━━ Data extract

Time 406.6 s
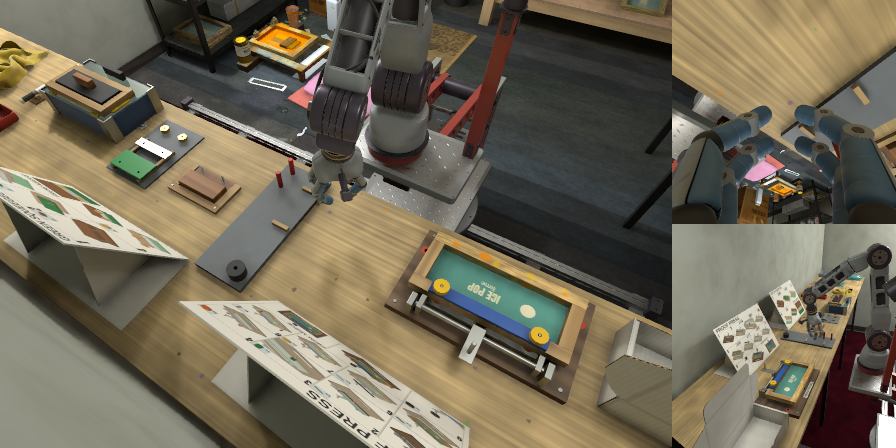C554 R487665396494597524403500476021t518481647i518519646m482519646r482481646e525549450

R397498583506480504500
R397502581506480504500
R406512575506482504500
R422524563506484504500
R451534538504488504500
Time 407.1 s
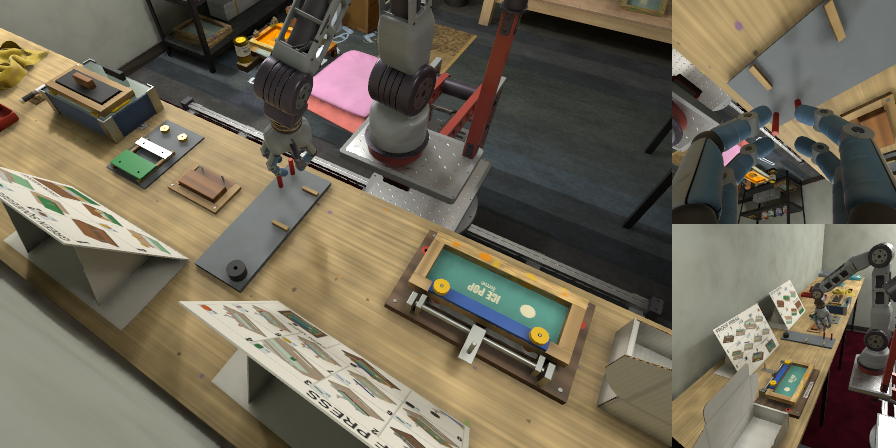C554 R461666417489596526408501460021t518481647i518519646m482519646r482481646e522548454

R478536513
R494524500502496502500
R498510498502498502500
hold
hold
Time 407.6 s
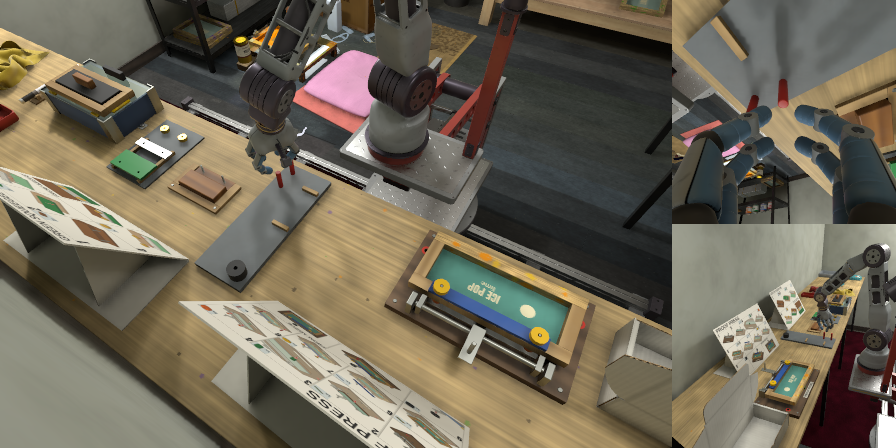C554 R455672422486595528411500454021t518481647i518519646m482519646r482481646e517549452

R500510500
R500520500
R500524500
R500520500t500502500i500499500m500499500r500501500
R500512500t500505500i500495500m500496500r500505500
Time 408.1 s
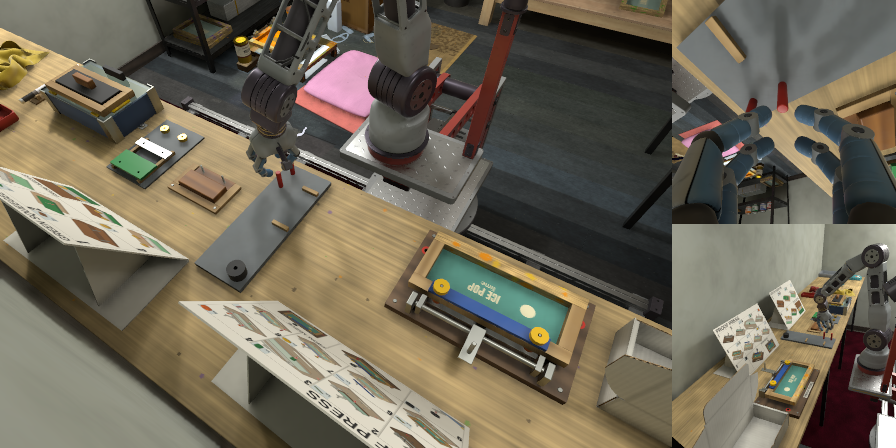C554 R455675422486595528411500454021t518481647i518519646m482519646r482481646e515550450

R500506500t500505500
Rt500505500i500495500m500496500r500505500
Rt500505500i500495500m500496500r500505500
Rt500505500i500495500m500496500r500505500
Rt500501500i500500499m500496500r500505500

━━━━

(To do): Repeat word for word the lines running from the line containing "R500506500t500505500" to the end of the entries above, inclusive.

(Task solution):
R500506500t500505500
Rt500505500i500495500m500496500r500505500
Rt500505500i500495500m500496500r500505500
Rt500505500i500495500m500496500r500505500
Rt500501500i500500499m500496500r500505500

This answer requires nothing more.